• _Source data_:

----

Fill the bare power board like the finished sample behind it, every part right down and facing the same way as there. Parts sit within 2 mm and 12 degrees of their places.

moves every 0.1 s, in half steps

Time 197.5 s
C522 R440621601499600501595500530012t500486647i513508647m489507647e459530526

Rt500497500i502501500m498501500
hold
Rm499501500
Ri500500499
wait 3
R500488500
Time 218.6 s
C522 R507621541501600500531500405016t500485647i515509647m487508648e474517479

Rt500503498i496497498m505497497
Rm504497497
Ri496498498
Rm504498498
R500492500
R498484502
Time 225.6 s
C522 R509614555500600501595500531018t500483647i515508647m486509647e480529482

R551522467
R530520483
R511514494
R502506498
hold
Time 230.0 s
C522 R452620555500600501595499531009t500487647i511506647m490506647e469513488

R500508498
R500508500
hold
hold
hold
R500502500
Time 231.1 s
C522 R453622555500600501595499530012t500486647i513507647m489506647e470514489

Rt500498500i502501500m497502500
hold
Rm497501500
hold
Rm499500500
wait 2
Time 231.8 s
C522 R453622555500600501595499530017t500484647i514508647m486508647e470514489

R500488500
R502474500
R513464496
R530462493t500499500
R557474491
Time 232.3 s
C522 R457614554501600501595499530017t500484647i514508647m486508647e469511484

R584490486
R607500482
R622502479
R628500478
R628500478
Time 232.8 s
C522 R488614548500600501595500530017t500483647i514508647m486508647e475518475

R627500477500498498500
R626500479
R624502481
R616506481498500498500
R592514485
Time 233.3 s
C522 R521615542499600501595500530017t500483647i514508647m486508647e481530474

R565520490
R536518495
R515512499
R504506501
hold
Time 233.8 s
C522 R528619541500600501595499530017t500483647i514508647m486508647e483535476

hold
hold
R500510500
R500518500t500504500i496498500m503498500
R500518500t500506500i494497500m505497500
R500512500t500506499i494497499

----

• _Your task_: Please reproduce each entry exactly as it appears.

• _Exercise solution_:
Fill the bare power board like the finished sample behind it, every part right down and facing the same way as there. Parts sit within 2 mm and 12 degrees of their places.

moves every 0.1 s, in half steps

Time 197.5 s
C522 R440621601499600501595500530012t500486647i513508647m489507647e459530526

Rt500497500i502501500m498501500
hold
Rm499501500
Ri500500499
wait 3
R500488500
Time 218.6 s
C522 R507621541501600500531500405016t500485647i515509647m487508648e474517479

Rt500503498i496497498m505497497
Rm504497497
Ri496498498
Rm504498498
R500492500
R498484502
Time 225.6 s
C522 R509614555500600501595500531018t500483647i515508647m486509647e480529482

R551522467
R530520483
R511514494
R502506498
hold
Time 230.0 s
C522 R452620555500600501595499531009t500487647i511506647m490506647e469513488

R500508498
R500508500
hold
hold
hold
R500502500
Time 231.1 s
C522 R453622555500600501595499530012t500486647i513507647m489506647e470514489

Rt500498500i502501500m497502500
hold
Rm497501500
hold
Rm499500500
wait 2
Time 231.8 s
C522 R453622555500600501595499530017t500484647i514508647m486508647e470514489

R500488500
R502474500
R513464496
R530462493t500499500
R557474491
Time 232.3 s
C522 R457614554501600501595499530017t500484647i514508647m486508647e469511484

R584490486
R607500482
R622502479
R628500478
R628500478
Time 232.8 s
C522 R488614548500600501595500530017t500483647i514508647m486508647e475518475

R627500477500498498500
R626500479
R624502481
R616506481498500498500
R592514485
Time 233.3 s
C522 R521615542499600501595500530017t500483647i514508647m486508647e481530474

R565520490
R536518495
R515512499
R504506501
hold
Time 233.8 s
C522 R528619541500600501595499530017t500483647i514508647m486508647e483535476

hold
hold
R500510500
R500518500t500504500i496498500m503498500
R500518500t500506500i494497500m505497500
R500512500t500506499i494497499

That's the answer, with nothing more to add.